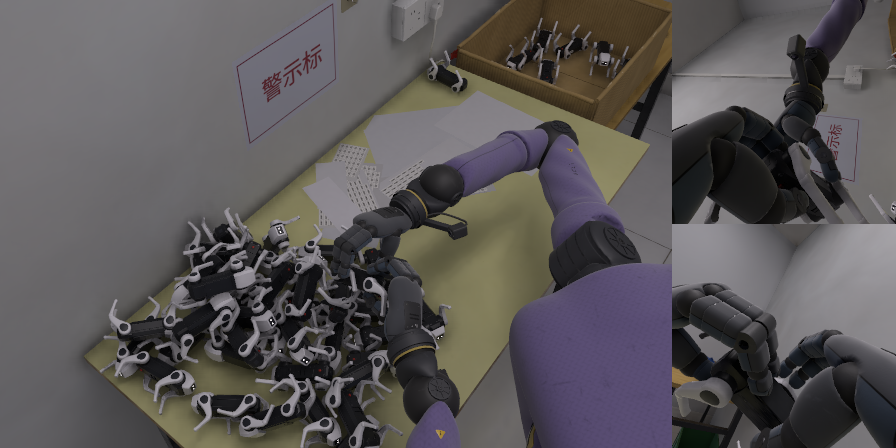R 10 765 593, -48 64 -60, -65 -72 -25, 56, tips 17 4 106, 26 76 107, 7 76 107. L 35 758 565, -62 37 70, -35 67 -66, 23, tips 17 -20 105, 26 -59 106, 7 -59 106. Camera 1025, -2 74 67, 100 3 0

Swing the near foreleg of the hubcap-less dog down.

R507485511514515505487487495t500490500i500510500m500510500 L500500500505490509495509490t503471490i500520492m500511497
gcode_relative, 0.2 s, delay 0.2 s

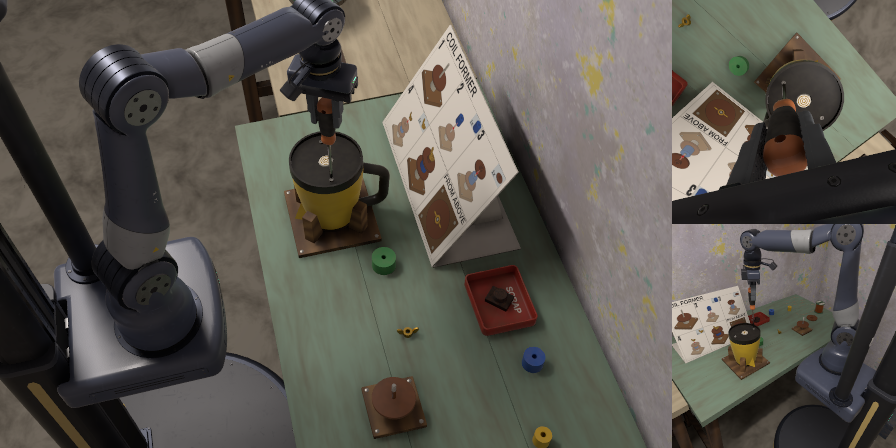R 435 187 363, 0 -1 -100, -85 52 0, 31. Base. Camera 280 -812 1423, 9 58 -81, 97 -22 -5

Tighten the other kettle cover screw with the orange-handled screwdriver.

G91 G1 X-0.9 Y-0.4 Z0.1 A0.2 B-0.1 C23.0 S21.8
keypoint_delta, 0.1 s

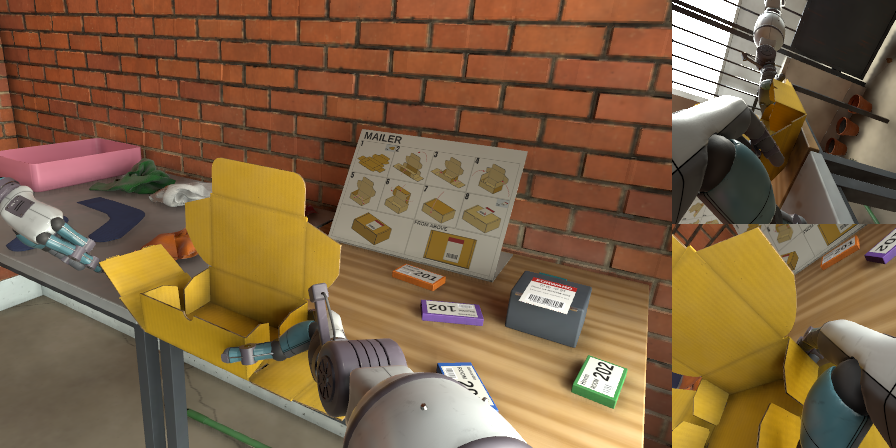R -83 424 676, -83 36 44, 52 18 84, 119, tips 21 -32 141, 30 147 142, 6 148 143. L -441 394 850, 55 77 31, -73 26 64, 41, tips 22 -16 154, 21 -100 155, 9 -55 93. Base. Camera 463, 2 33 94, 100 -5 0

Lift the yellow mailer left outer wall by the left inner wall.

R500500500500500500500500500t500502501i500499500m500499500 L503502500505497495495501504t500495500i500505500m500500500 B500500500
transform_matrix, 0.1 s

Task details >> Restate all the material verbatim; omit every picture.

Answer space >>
R 10 765 593, -48 64 -60, -65 -72 -25, 56, tips 17 4 106, 26 76 107, 7 76 107. L 35 758 565, -62 37 70, -35 67 -66, 23, tips 17 -20 105, 26 -59 106, 7 -59 106. Camera 1025, -2 74 67, 100 3 0

Swing the near foreleg of the hubcap-less dog down.

R507485511514515505487487495t500490500i500510500m500510500 L500500500505490509495509490t503471490i500520492m500511497
gcode_relative, 0.2 s, delay 0.2 s

R 435 187 363, 0 -1 -100, -85 52 0, 31. Base. Camera 280 -812 1423, 9 58 -81, 97 -22 -5

Tighten the other kettle cover screw with the orange-handled screwdriver.

G91 G1 X-0.9 Y-0.4 Z0.1 A0.2 B-0.1 C23.0 S21.8
keypoint_delta, 0.1 s

R -83 424 676, -83 36 44, 52 18 84, 119, tips 21 -32 141, 30 147 142, 6 148 143. L -441 394 850, 55 77 31, -73 26 64, 41, tips 22 -16 154, 21 -100 155, 9 -55 93. Base. Camera 463, 2 33 94, 100 -5 0

Lift the yellow mailer left outer wall by the left inner wall.

R500500500500500500500500500t500502501i500499500m500499500 L503502500505497495495501504t500495500i500505500m500500500 B500500500
transform_matrix, 0.1 s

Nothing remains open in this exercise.